- Country: Australia
- Language: English
- Genre: Humour

Publication
- Published in: The Antipodean
- Publication type: Periodical
- Media type: Print
- Publication date: 1892

= The Bush Undertaker =

Short story by Henry Lawson

"The Bush Undertaker" is a short story by Australian writer and poet Henry Lawson. Along with "The Drover's Wife", "The Bush Undertaker" is one of Lawson's first sketches, and is among the stories for which he first gained attention as an accomplished writer. The story concerns an eccentric old man, who lives alone with only his dog for company, and his discovery and treatment of a friend's deceased body.

==Plot summary==

The sketch begins with old man preparing dinner for himself and his beloved dog, Five Bob. Dinner consumed, the man gathers a pick and shovel and travels to a "blackfellow's grave about which he was curious." He digs up the bones, places them in a bag, and starts for home. He discovers the body of a man, parched by the intense Australian sun. After close examination, the deceased man is determined to be a friend of the old man, an alcoholic named Brummy. The old man, somewhat ingeniously, devises a way of carrying Brummy back home, but he is startled by numerous large, greasy black goannas. He wonders why the peculiar lizards are so abundant today. He only discovers later, when he shoots one near the house, that they are attracted to Brummy's body.
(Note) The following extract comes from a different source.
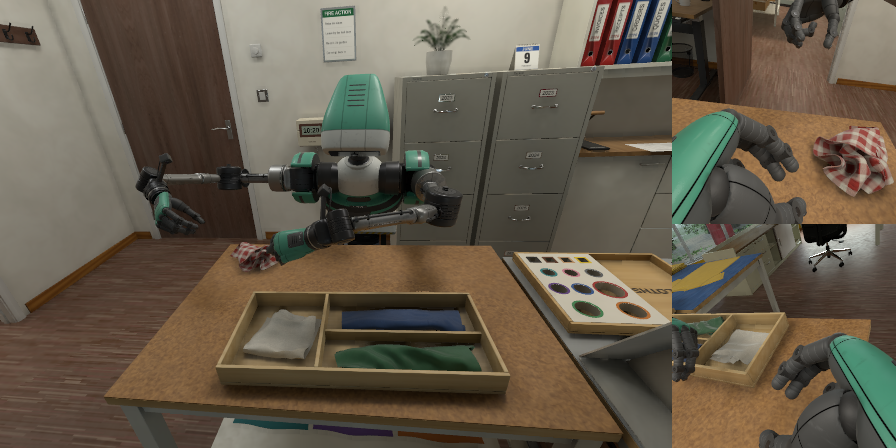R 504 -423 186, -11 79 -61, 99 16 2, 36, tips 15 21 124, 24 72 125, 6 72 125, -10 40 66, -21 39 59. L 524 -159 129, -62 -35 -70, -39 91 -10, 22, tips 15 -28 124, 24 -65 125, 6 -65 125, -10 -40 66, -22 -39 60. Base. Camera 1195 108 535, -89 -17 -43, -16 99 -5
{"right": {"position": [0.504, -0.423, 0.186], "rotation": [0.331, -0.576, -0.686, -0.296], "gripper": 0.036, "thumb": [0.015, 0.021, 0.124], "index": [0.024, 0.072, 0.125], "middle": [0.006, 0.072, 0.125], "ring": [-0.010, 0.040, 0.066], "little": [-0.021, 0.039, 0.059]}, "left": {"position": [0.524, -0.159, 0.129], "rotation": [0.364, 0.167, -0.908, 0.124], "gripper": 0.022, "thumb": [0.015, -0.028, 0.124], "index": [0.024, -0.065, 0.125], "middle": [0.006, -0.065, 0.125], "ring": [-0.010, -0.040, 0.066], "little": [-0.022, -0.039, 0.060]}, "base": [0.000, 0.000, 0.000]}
When the old man returns to his home, he decides that Brummy deserves a respectful funeral. He buries his friend, and decides that something must be said. He is unsure of Brummy's religion, or if he even has a religion at all, but the old man does his best. Presently, he rises, takes up his tools, and walks back to his hut as the sun sinks on the "grand Australian bush."

==Characters==
- The Bush Undertaker: An old shepherd who lives alone; his only companionship comes from his beloved dog, Five-Bob. He is considerably eccentric, and often speaks to himself. He is respectful of his dead friend, though this obviously does not extend to many others, as he often exhumes the graves of "blackfellows" out of sheer curiosity.
- Brummy: An alcoholic, whose body is discovered about three months after his death. The body itself has been preserved by an excess consumption of rum, and "dried to a mummy by the intense heat of the western summer." When alive, Brummy had been a good worker, yet had wasted his money on alcohol.

==Quotes==
- "In due time the dinner was dished up; and the old man seated himself on a block, with the lid of a gin-case across his knees for a table. Five Bob squatted opposite with the liveliest interest and appreciation depicted on his intelligent countenance..."
- "Dinner proceeded very quietly, except when the carver paused to ask the dog how some tasty morsel went with him, and Five Bob’s tail declared that it went very well indeed."
- "When he had raked up all the bones, he amused himself by putting them together on the grass and by speculating as to whether they had belonged to black or white, male or female."
- "On reaching the hut the old man dumped the corpse against the wall, wrong end up, and stood scratching his head while he endeavoured to collect his muddled thoughts..."
- "'Brummy,' he said at last. 'It’s all over now; nothin’ matters now—nothin’ didn’t ever matter, nor—nor don’t.'"
- "And the sun sank again on the grand Australian bush—the nurse and tutor of eccentric minds, the home of the weird, and of much that is different from things in other lands."